Base & MetaPools

Plan v1 Pools

A plain pool is the simplest and earliest implementation of Curve, where all assets in the pool are ordinary ERC-20 tokens pegged to the same price.
One of the largest is TriPool, holding only the three biggest stable coins (USDC/USDT/DAI). It's a non-lending gas optimised pool similar to the sUSD one.
In plain pools, your risks are as follow:
  • Smart contract issues with Curve
  • Systemic issues with the stable coins in those pools
  • Systemic issues with Synthetix (for sUSD)
As you can see, risks are different which might make this pool a better choice for you depending on what your concerns in the cryptosphere are.

Lending Pools

A small number of v1 pools are lending pools, which means you earn interest from lending as well as trading fees.
The Compound pool is the first and oldest. The (c) you see above stands for cTokens which are Compound native tokens. This means your stable coins in the Compound pool would only be lent on the Compound protocol.
Another pool is yPool which are tokens for Yearn Finance, a yield aggregator. You might think that Compound doesn’t always have the best lending rates and you would be right and thus the yToken balances automatically rebalance your stable coin to the protocol(s) with the better rates (Compound, Aave and dYdX). It’s free and non-custodial (as is Curve) but it is also why the yPools are considered more risky as you use a series of protocols that could themselves have critical vulnerabilities.
Pools like AAVE and sAAVE also lend on AAVE v2. Lending pools are generally more expensive to interact with.
In those pools, your risks are as follow:
  • Smart contract issues with lending protocols
  • Smart contract issues with Curve
  • Smart contract issues with iEarn
  • Systemic issues with the stable coins in those pools
Whilst it’s important to not underplay risks associated with providing liquidity on Curve or DeFi in general, it’s worth noting that all the protocols mentioned above have existed for several months (or more for Compound or iEarn) meaning they have been extensively time tested and exploit attempts have been numerous.

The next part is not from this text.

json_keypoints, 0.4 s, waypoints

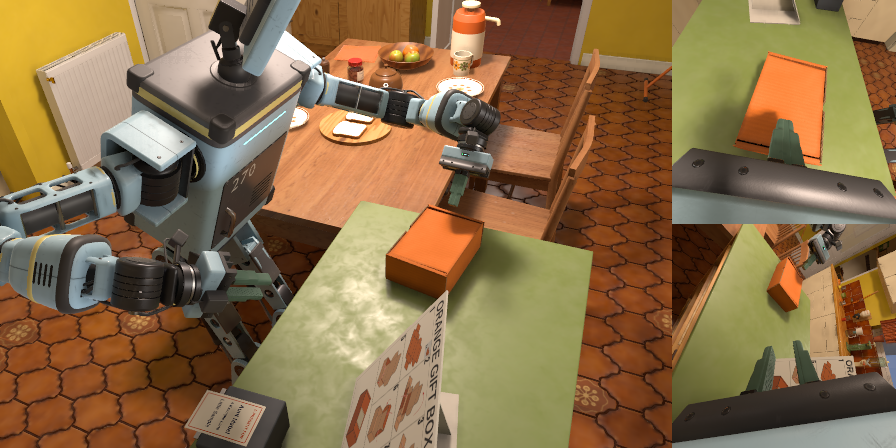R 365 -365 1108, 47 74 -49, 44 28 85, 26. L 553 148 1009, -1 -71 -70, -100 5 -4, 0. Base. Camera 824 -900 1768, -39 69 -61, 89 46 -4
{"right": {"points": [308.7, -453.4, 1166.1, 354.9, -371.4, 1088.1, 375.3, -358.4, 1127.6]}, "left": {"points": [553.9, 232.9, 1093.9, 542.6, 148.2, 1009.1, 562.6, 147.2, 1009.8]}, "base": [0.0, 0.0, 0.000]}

Metapools allow for one token to seemingly trade with another underlying base pool. This means we could create, for example, the Gemini USD metapool: [GUSD, [3Pool]].
In this example users could seamlessly trade GUSD between the three coins in the 3Pool (DAI/USDC/USDT). This is helpful in multiple ways:
  • Prevents diluting existing pools
  • Allows Curve to list less liquid assets
  • More volume and more trading fees for the DAO
The Metapool in question would take GUSD and 3Pool LP tokens. This means that liquidity providers of the 3Pool who do not provide liquidity in the GUSD Metapool are shielded from systemic risks from the Metapool.
Metapools in the UI will have a deposit wrapped option to deposit the 3pool token.